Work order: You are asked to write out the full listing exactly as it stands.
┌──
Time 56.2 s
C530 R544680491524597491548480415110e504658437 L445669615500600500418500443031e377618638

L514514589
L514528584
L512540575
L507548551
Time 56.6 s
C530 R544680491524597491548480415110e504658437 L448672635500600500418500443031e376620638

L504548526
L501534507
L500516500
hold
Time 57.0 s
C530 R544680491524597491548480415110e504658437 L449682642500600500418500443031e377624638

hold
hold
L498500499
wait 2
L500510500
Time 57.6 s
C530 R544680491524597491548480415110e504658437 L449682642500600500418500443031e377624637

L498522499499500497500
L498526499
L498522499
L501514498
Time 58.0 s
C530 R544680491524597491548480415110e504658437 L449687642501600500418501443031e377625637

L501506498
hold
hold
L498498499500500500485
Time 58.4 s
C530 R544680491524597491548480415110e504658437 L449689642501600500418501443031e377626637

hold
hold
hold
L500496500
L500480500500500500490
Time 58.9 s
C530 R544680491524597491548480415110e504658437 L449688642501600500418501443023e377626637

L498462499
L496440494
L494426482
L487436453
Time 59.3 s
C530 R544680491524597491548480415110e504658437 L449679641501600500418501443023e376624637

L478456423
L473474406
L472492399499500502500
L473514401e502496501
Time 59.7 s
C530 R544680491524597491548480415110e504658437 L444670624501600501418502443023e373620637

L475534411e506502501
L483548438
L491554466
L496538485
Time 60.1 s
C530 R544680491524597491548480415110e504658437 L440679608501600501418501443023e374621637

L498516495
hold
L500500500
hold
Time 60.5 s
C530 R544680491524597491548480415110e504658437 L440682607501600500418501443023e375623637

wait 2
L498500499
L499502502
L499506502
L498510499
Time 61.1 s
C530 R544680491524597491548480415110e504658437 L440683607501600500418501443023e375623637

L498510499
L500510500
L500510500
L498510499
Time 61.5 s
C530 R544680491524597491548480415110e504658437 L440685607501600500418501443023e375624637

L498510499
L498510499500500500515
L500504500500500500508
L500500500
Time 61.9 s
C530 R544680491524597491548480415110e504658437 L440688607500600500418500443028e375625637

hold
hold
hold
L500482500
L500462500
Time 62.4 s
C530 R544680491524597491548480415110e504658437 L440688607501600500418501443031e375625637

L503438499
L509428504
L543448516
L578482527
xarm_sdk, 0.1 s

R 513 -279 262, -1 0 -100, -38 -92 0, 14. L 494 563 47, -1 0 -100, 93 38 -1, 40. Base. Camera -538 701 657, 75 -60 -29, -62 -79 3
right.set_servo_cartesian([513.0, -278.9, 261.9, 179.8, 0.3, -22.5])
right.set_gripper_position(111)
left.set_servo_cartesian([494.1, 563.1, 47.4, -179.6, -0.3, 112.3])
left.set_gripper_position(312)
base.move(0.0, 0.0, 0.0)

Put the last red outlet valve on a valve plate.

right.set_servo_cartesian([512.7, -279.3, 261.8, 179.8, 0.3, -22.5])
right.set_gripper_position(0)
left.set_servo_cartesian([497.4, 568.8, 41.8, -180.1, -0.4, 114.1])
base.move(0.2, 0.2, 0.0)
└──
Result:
Time 56.2 s
C530 R544680491524597491548480415110e504658437 L445669615500600500418500443031e377618638

L514514589
L514528584
L512540575
L507548551
Time 56.6 s
C530 R544680491524597491548480415110e504658437 L448672635500600500418500443031e376620638

L504548526
L501534507
L500516500
hold
Time 57.0 s
C530 R544680491524597491548480415110e504658437 L449682642500600500418500443031e377624638

hold
hold
L498500499
wait 2
L500510500
Time 57.6 s
C530 R544680491524597491548480415110e504658437 L449682642500600500418500443031e377624637

L498522499499500497500
L498526499
L498522499
L501514498
Time 58.0 s
C530 R544680491524597491548480415110e504658437 L449687642501600500418501443031e377625637

L501506498
hold
hold
L498498499500500500485
Time 58.4 s
C530 R544680491524597491548480415110e504658437 L449689642501600500418501443031e377626637

hold
hold
hold
L500496500
L500480500500500500490
Time 58.9 s
C530 R544680491524597491548480415110e504658437 L449688642501600500418501443023e377626637

L498462499
L496440494
L494426482
L487436453
Time 59.3 s
C530 R544680491524597491548480415110e504658437 L449679641501600500418501443023e376624637

L478456423
L473474406
L472492399499500502500
L473514401e502496501
Time 59.7 s
C530 R544680491524597491548480415110e504658437 L444670624501600501418502443023e373620637

L475534411e506502501
L483548438
L491554466
L496538485
Time 60.1 s
C530 R544680491524597491548480415110e504658437 L440679608501600501418501443023e374621637

L498516495
hold
L500500500
hold
Time 60.5 s
C530 R544680491524597491548480415110e504658437 L440682607501600500418501443023e375623637

wait 2
L498500499
L499502502
L499506502
L498510499
Time 61.1 s
C530 R544680491524597491548480415110e504658437 L440683607501600500418501443023e375623637

L498510499
L500510500
L500510500
L498510499
Time 61.5 s
C530 R544680491524597491548480415110e504658437 L440685607501600500418501443023e375624637

L498510499
L498510499500500500515
L500504500500500500508
L500500500
Time 61.9 s
C530 R544680491524597491548480415110e504658437 L440688607500600500418500443028e375625637

hold
hold
hold
L500482500
L500462500
Time 62.4 s
C530 R544680491524597491548480415110e504658437 L440688607501600500418501443031e375625637

L503438499
L509428504
L543448516
L578482527
xarm_sdk, 0.1 s

R 513 -279 262, -1 0 -100, -38 -92 0, 14. L 494 563 47, -1 0 -100, 93 38 -1, 40. Base. Camera -538 701 657, 75 -60 -29, -62 -79 3
right.set_servo_cartesian([513.0, -278.9, 261.9, 179.8, 0.3, -22.5])
right.set_gripper_position(111)
left.set_servo_cartesian([494.1, 563.1, 47.4, -179.6, -0.3, 112.3])
left.set_gripper_position(312)
base.move(0.0, 0.0, 0.0)

Put the last red outlet valve on a valve plate.

right.set_servo_cartesian([512.7, -279.3, 261.8, 179.8, 0.3, -22.5])
right.set_gripper_position(0)
left.set_servo_cartesian([497.4, 568.8, 41.8, -180.1, -0.4, 114.1])
base.move(0.2, 0.2, 0.0)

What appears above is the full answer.